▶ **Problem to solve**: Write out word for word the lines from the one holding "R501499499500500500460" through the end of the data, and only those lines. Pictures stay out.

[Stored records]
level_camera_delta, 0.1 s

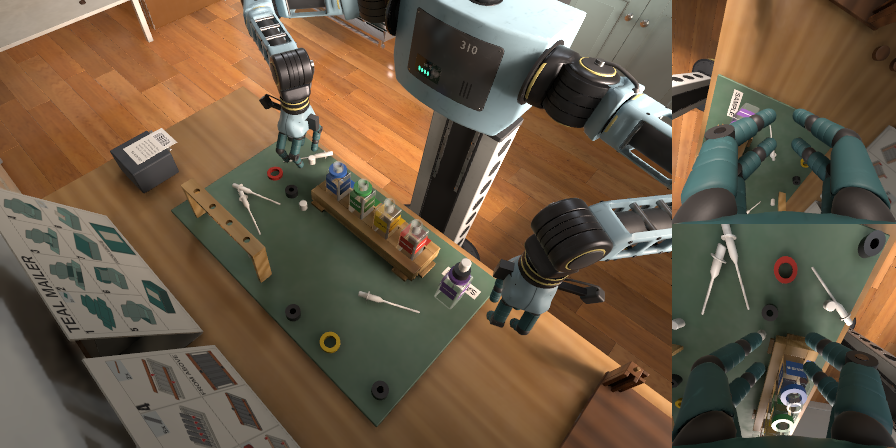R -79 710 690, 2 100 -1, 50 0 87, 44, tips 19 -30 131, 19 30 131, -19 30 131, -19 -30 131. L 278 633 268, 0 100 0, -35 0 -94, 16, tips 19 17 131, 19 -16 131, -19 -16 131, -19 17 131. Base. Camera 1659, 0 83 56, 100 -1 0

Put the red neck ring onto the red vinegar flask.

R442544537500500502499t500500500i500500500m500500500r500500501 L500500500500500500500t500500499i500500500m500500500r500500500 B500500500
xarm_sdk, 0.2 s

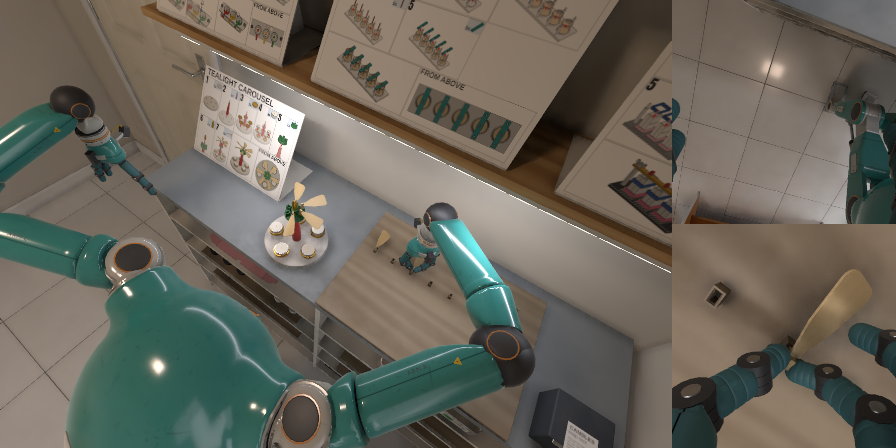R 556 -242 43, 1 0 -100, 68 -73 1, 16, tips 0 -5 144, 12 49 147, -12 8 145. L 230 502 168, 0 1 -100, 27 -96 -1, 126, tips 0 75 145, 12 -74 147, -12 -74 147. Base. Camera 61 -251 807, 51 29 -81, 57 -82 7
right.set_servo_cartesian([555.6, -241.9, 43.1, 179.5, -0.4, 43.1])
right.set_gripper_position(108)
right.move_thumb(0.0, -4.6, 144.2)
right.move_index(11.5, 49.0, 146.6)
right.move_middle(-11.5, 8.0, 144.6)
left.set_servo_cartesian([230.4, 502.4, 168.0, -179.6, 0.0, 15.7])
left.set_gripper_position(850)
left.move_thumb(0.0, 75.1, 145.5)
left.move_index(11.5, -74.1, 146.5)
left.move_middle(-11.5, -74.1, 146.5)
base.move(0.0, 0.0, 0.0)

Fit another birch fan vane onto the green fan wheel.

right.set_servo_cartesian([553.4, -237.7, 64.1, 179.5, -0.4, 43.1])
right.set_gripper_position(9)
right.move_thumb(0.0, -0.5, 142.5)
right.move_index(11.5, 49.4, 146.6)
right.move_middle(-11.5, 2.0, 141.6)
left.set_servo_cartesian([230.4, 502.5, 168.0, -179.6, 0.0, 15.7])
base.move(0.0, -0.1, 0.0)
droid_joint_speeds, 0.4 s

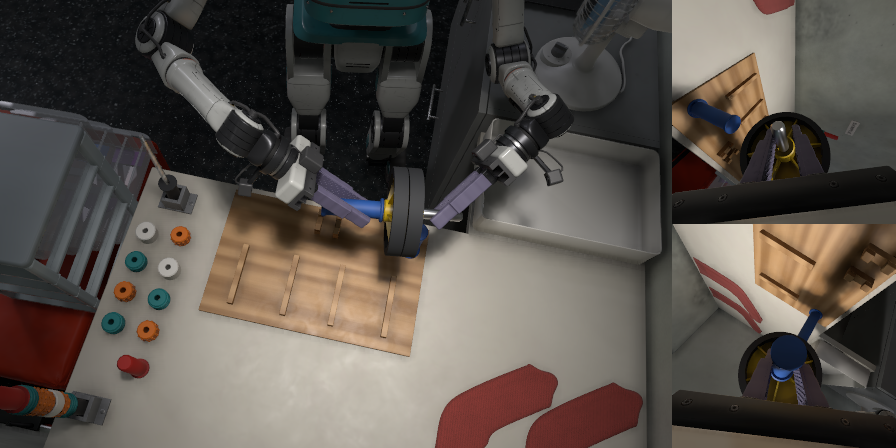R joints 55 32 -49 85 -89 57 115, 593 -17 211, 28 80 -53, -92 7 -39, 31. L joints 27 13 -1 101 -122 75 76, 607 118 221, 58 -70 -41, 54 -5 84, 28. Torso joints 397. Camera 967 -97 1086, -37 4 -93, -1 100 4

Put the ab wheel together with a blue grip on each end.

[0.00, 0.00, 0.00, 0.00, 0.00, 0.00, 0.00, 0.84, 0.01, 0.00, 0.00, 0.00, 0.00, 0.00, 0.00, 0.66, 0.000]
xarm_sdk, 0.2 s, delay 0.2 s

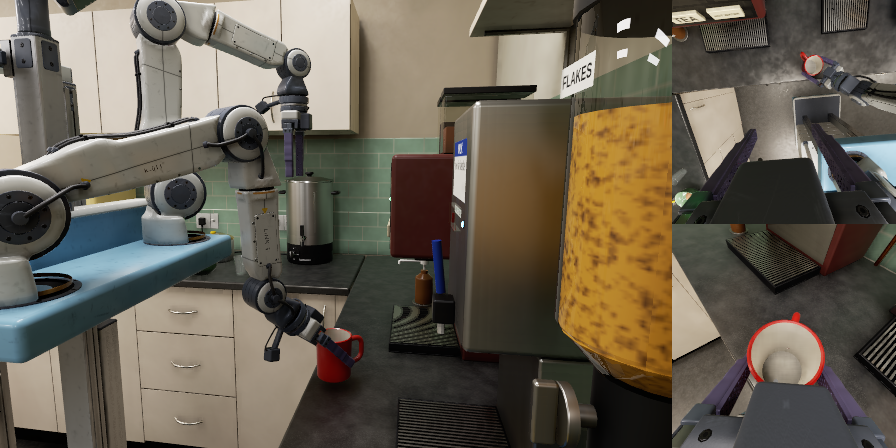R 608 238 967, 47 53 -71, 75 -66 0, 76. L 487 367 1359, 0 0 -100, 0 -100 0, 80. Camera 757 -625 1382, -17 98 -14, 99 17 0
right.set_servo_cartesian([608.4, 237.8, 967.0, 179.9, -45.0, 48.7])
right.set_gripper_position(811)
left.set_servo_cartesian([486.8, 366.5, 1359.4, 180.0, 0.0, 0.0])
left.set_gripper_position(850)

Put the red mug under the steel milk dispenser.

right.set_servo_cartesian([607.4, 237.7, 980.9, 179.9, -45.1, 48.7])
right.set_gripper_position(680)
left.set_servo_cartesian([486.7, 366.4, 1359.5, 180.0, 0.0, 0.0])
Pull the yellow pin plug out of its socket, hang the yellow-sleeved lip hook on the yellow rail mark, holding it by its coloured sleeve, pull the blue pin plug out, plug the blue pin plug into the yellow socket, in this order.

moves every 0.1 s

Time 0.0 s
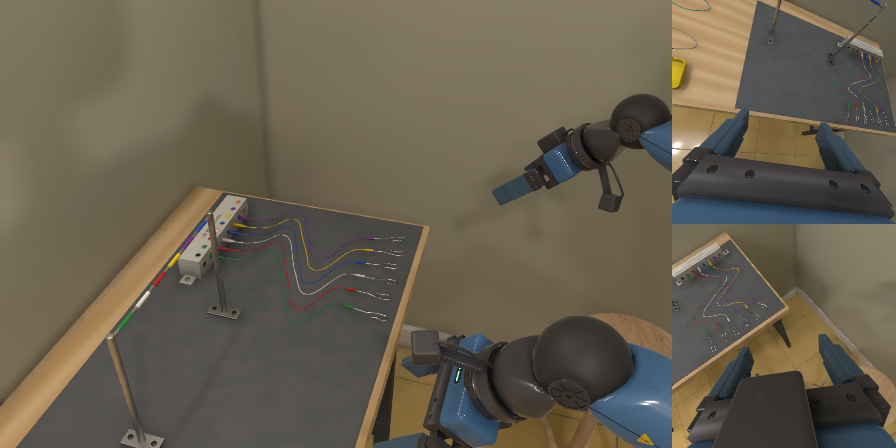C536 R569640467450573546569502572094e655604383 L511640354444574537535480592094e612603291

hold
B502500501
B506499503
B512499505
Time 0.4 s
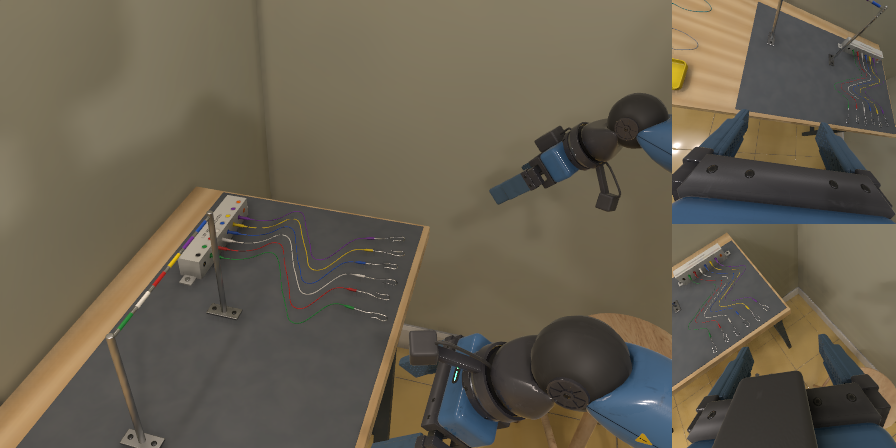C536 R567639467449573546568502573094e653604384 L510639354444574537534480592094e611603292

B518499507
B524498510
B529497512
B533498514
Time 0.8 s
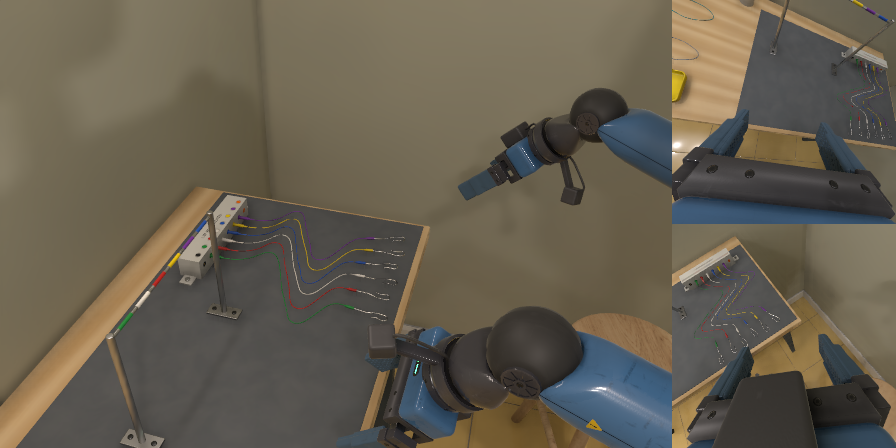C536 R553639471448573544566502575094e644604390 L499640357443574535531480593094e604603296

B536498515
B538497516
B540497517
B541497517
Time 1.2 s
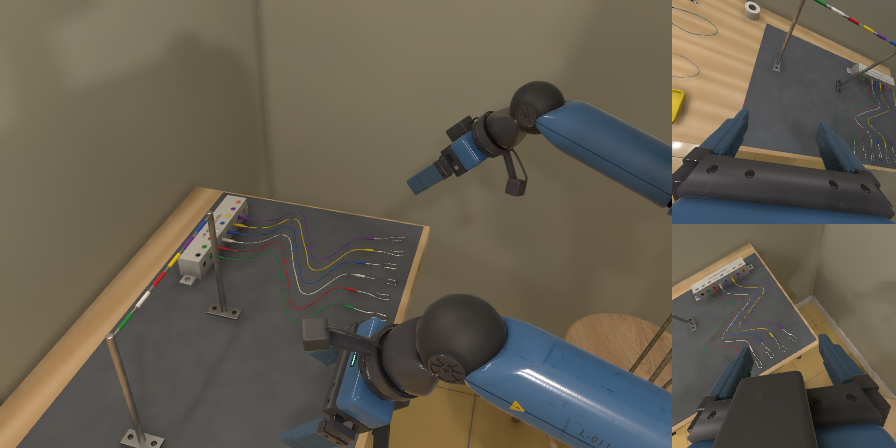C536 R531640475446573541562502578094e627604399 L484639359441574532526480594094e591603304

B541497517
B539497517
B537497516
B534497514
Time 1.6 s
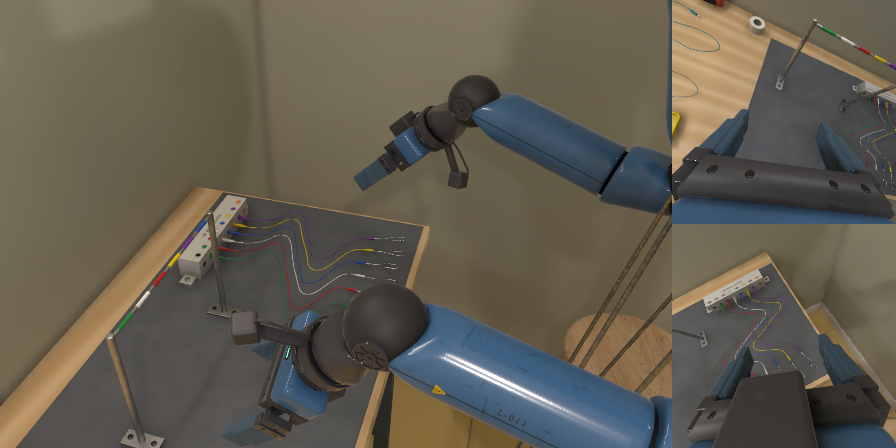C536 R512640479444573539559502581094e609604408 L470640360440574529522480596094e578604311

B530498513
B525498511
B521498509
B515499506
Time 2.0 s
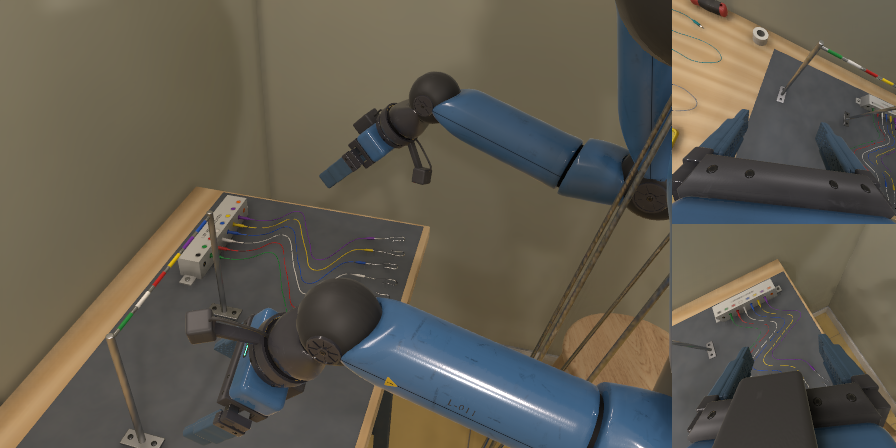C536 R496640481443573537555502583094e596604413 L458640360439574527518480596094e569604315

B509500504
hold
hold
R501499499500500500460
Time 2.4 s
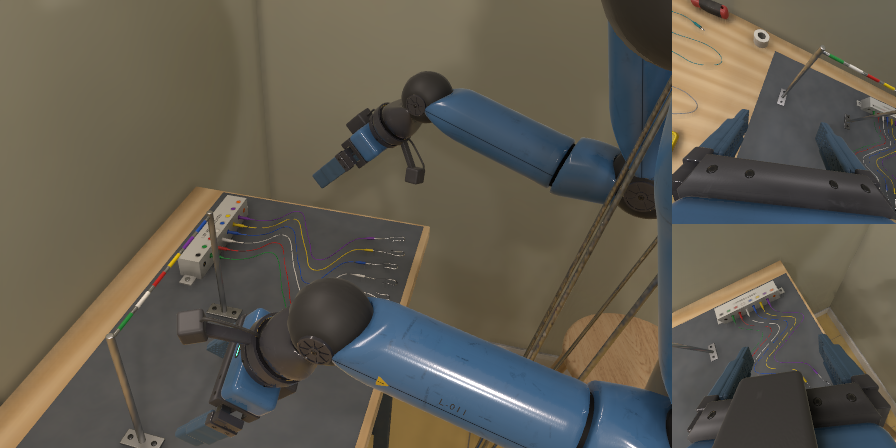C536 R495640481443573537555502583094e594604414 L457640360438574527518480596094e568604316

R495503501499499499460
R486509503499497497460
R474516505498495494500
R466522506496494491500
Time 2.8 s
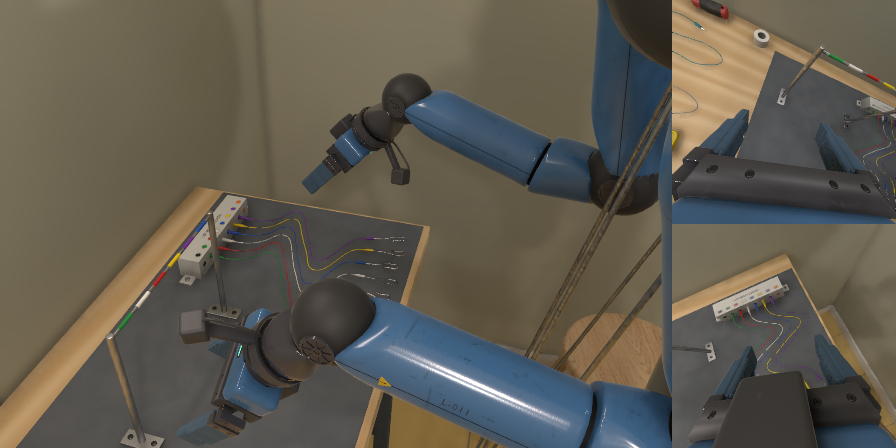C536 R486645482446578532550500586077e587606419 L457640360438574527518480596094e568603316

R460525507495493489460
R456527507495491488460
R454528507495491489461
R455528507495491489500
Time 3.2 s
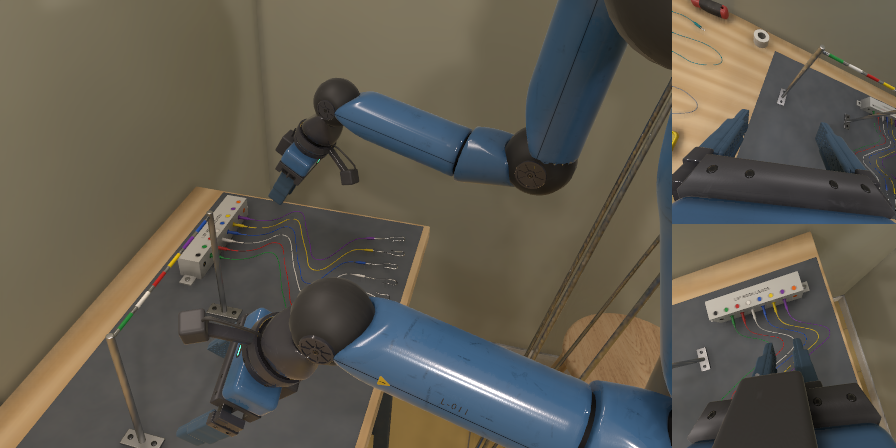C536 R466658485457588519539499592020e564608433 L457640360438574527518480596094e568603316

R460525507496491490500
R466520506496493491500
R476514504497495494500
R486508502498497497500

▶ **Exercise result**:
R501499499500500500460
Time 2.4 s
C536 R495640481443573537555502583094e594604414 L457640360438574527518480596094e568604316

R495503501499499499460
R486509503499497497460
R474516505498495494500
R466522506496494491500
Time 2.8 s
C536 R486645482446578532550500586077e587606419 L457640360438574527518480596094e568603316

R460525507495493489460
R456527507495491488460
R454528507495491489461
R455528507495491489500
Time 3.2 s
C536 R466658485457588519539499592020e564608433 L457640360438574527518480596094e568603316

R460525507496491490500
R466520506496493491500
R476514504497495494500
R486508502498497497500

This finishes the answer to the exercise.